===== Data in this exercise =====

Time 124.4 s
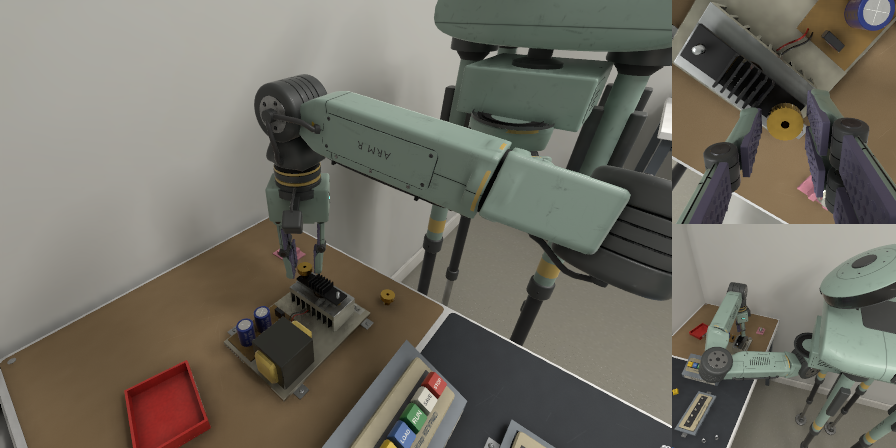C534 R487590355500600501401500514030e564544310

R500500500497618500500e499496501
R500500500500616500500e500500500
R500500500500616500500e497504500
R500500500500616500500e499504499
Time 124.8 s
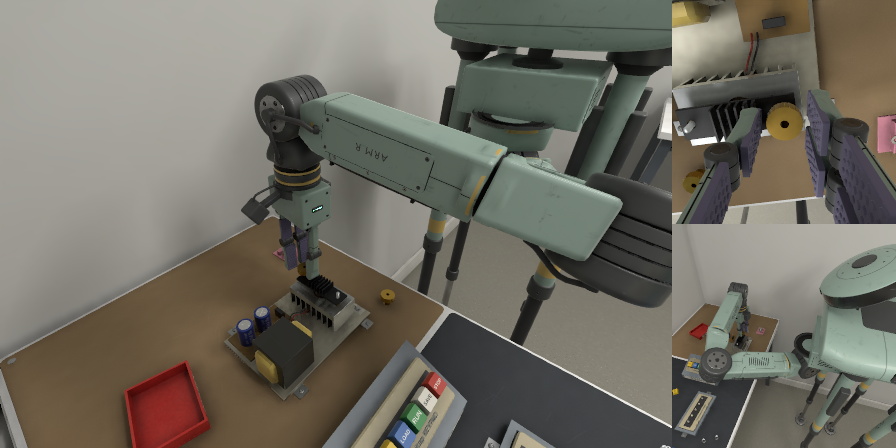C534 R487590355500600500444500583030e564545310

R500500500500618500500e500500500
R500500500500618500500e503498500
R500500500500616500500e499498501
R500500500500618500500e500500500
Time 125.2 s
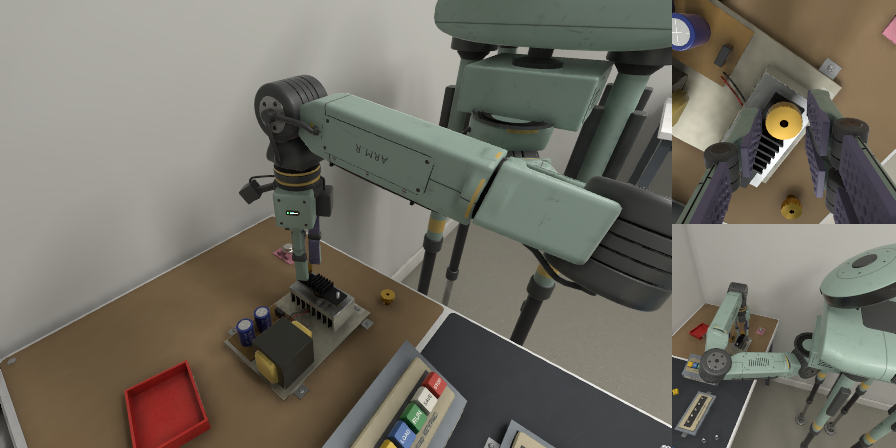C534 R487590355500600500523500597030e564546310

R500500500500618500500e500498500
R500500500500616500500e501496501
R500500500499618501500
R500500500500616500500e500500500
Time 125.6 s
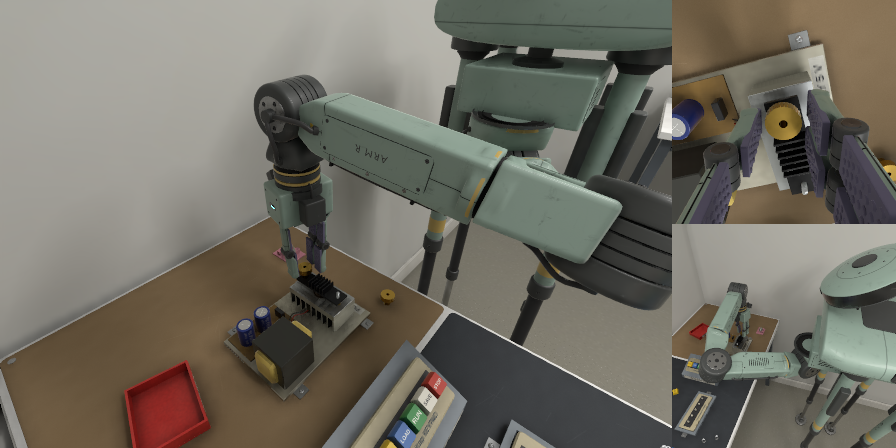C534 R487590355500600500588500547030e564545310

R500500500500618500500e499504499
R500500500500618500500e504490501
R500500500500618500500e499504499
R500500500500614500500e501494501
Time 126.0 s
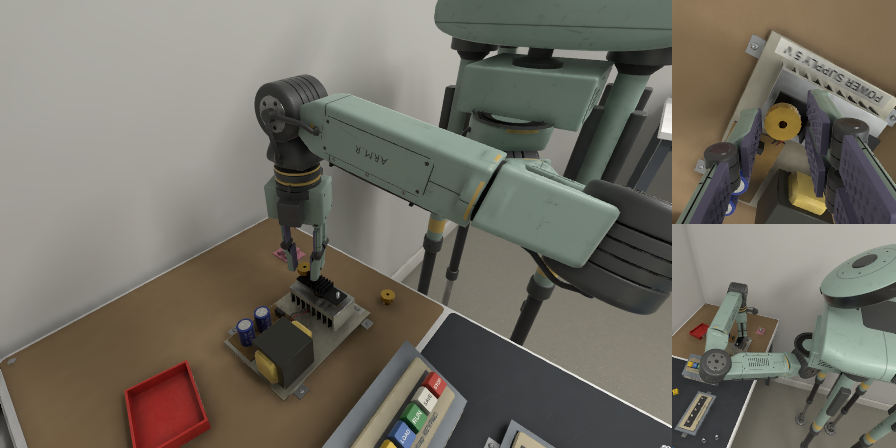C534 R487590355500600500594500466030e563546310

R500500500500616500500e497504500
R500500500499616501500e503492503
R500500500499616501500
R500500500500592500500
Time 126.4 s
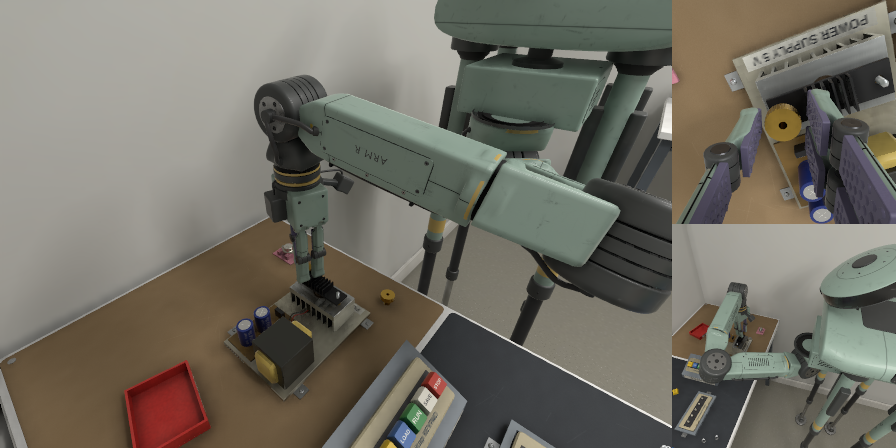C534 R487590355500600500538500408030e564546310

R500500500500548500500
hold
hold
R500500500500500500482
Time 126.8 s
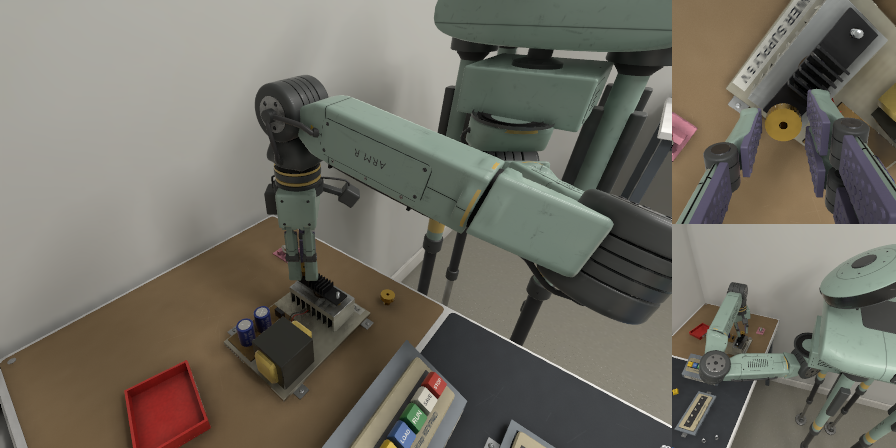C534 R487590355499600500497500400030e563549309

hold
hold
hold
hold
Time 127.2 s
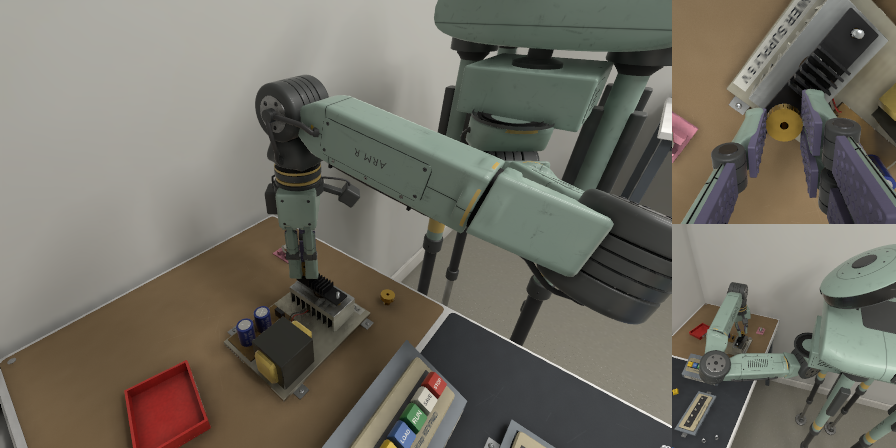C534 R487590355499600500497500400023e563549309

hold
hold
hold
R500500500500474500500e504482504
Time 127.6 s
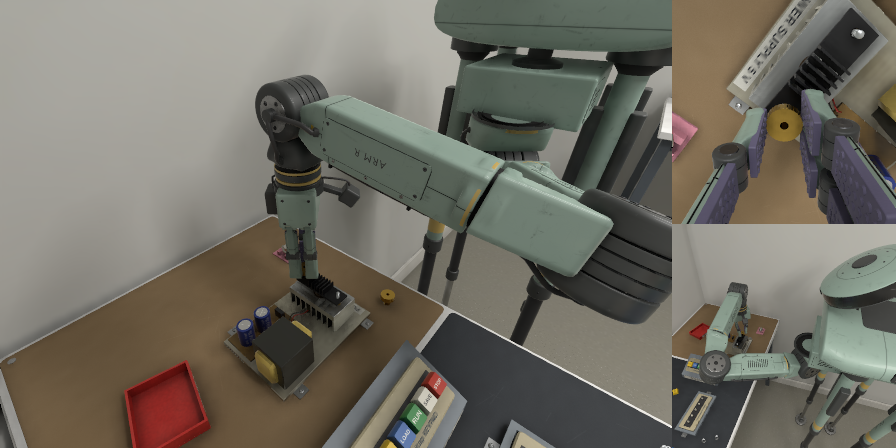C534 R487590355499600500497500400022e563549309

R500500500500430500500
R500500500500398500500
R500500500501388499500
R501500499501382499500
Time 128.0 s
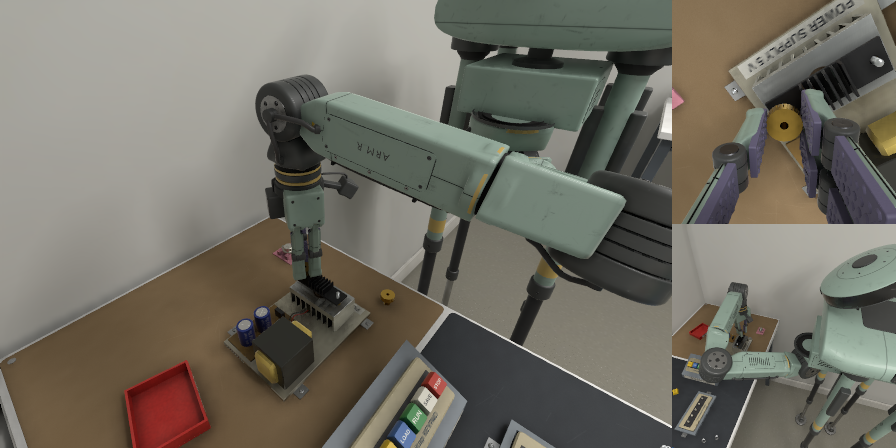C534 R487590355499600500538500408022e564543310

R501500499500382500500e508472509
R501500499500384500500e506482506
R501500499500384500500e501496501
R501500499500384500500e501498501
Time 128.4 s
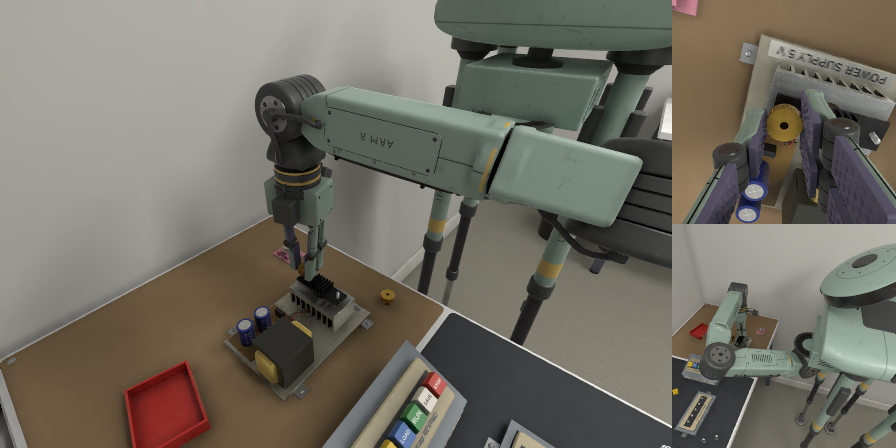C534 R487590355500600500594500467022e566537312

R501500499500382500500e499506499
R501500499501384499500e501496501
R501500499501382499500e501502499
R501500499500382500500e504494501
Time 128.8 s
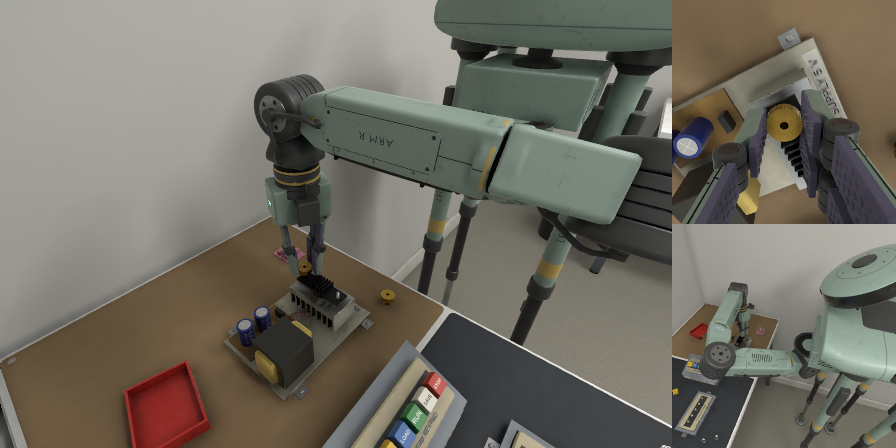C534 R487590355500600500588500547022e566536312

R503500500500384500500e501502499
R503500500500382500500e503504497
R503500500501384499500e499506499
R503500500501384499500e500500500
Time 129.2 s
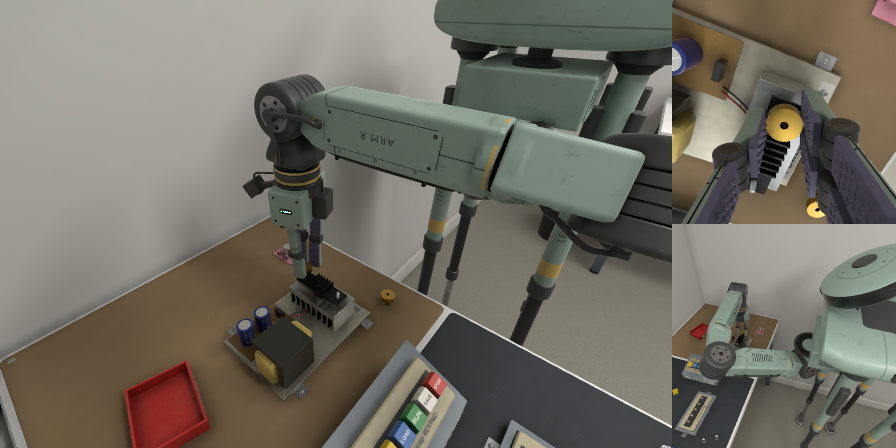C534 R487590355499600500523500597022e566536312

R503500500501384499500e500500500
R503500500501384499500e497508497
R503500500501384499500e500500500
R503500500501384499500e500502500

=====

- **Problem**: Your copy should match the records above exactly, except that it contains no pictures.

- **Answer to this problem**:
Time 124.4 s
C534 R487590355500600501401500514030e564544310

R500500500497618500500e499496501
R500500500500616500500e500500500
R500500500500616500500e497504500
R500500500500616500500e499504499
Time 124.8 s
C534 R487590355500600500444500583030e564545310

R500500500500618500500e500500500
R500500500500618500500e503498500
R500500500500616500500e499498501
R500500500500618500500e500500500
Time 125.2 s
C534 R487590355500600500523500597030e564546310

R500500500500618500500e500498500
R500500500500616500500e501496501
R500500500499618501500
R500500500500616500500e500500500
Time 125.6 s
C534 R487590355500600500588500547030e564545310

R500500500500618500500e499504499
R500500500500618500500e504490501
R500500500500618500500e499504499
R500500500500614500500e501494501
Time 126.0 s
C534 R487590355500600500594500466030e563546310

R500500500500616500500e497504500
R500500500499616501500e503492503
R500500500499616501500
R500500500500592500500
Time 126.4 s
C534 R487590355500600500538500408030e564546310

R500500500500548500500
hold
hold
R500500500500500500482
Time 126.8 s
C534 R487590355499600500497500400030e563549309

hold
hold
hold
hold
Time 127.2 s
C534 R487590355499600500497500400023e563549309

hold
hold
hold
R500500500500474500500e504482504
Time 127.6 s
C534 R487590355499600500497500400022e563549309

R500500500500430500500
R500500500500398500500
R500500500501388499500
R501500499501382499500
Time 128.0 s
C534 R487590355499600500538500408022e564543310

R501500499500382500500e508472509
R501500499500384500500e506482506
R501500499500384500500e501496501
R501500499500384500500e501498501
Time 128.4 s
C534 R487590355500600500594500467022e566537312

R501500499500382500500e499506499
R501500499501384499500e501496501
R501500499501382499500e501502499
R501500499500382500500e504494501
Time 128.8 s
C534 R487590355500600500588500547022e566536312

R503500500500384500500e501502499
R503500500500382500500e503504497
R503500500501384499500e499506499
R503500500501384499500e500500500
Time 129.2 s
C534 R487590355499600500523500597022e566536312

R503500500501384499500e500500500
R503500500501384499500e497508497
R503500500501384499500e500500500
R503500500501384499500e500502500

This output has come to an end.